Isoprene emission inventory for the BOREAS southern study area

Abstract

An isoprene emission inventory for a section of boreal forest in central Saskatchewan was developed based on measured emission rates from the two dominant isoprene-emitting species, black spruce (Picea mariana (Mill.) BSP) and aspen (Populus tremuloides Michx.). The micrometeorological gradient technique was used to determine isoprene emission factors for establishing the inventory. Isoprene fluxes were measured during each of the three BOREAS intensive field campaigns (IFCs) during the 1994 growing season. Measured isoprene fluxes varied from 0.04 to 3.3 mg C m-2 h-1 over the black spruce canopy, and from 0.05 to 7.3 mg C m-2 h-1 above the aspen forest. Midsummer standard isoprene emission fluxes were 1.2 mg C m-2 h-1 and 2.3 mg C m-2 h-1 (at 20 °C and photosynthetically active radiation (PAR) of 1000 μmol m-2 s-1) for black spruce and aspen, respectively. With light and temperature differences accounted for, there was an apparent seasonal effect on emissions with the highest rates in the summer months.

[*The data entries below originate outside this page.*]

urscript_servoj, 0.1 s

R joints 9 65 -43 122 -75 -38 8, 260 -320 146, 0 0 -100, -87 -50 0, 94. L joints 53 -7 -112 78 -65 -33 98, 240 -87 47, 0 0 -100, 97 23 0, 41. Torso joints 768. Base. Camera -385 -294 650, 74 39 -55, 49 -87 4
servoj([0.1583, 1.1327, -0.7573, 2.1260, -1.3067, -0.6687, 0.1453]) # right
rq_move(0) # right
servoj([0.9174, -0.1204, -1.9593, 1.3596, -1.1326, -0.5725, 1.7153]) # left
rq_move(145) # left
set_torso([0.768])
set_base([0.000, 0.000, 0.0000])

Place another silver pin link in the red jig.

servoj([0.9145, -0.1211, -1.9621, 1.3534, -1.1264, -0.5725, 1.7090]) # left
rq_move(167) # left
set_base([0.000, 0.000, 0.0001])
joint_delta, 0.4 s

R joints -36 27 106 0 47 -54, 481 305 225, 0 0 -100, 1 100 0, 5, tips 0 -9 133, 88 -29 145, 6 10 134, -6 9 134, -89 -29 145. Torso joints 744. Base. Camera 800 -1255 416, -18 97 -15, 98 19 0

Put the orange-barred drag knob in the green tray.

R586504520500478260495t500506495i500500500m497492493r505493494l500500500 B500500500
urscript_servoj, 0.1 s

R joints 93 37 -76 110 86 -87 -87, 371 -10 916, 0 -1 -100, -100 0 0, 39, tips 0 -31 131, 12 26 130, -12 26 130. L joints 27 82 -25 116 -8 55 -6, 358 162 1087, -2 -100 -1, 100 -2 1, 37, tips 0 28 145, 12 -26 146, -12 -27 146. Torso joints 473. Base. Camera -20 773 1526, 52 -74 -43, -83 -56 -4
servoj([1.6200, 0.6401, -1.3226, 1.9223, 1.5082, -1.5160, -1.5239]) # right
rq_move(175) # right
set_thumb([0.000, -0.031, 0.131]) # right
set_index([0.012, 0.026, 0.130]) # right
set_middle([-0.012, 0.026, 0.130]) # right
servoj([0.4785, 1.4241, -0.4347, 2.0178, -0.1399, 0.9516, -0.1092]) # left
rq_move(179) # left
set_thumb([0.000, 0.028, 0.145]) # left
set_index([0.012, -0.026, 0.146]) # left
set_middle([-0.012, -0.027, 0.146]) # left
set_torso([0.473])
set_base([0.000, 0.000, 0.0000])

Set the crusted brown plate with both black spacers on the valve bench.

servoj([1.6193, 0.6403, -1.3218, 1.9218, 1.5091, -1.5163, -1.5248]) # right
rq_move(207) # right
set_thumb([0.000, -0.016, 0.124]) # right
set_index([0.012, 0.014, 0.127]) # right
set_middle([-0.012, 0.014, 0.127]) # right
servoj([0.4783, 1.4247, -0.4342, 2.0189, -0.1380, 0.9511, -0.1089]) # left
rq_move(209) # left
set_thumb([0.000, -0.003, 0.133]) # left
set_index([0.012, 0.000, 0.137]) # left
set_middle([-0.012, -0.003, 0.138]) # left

The total amount of isoprene emitted from this section of the boreal forest was estimated to be 8.6 Gg C year-1, which is about 1% of the net ecosystem carbon exchange for the study area. Aspen was the largest contributor, accounting for approximately 70% of the total. Branch enclosure and relaxed eddy accumulation measurements made at the black spruce site were used to define the uncertainty associated with flux measurements. Emission rates obtained by the gradient, enclosure and relaxed eddy accumulation methods showed good agreement when normalized to standard light and temperature conditions. The coefficient of variance between the three techniques was 12% for summer (IFC-2) measurements. The sensitivity of the annual isoprene emission total to the assignment of mean irradiance and temperature was also examined. If the hourly mean temperatures were increased by 1 °C throughout the growing season, annual carbon loss due to isoprene emission would increase by 14% from 8.6 to 9.8 Gg C.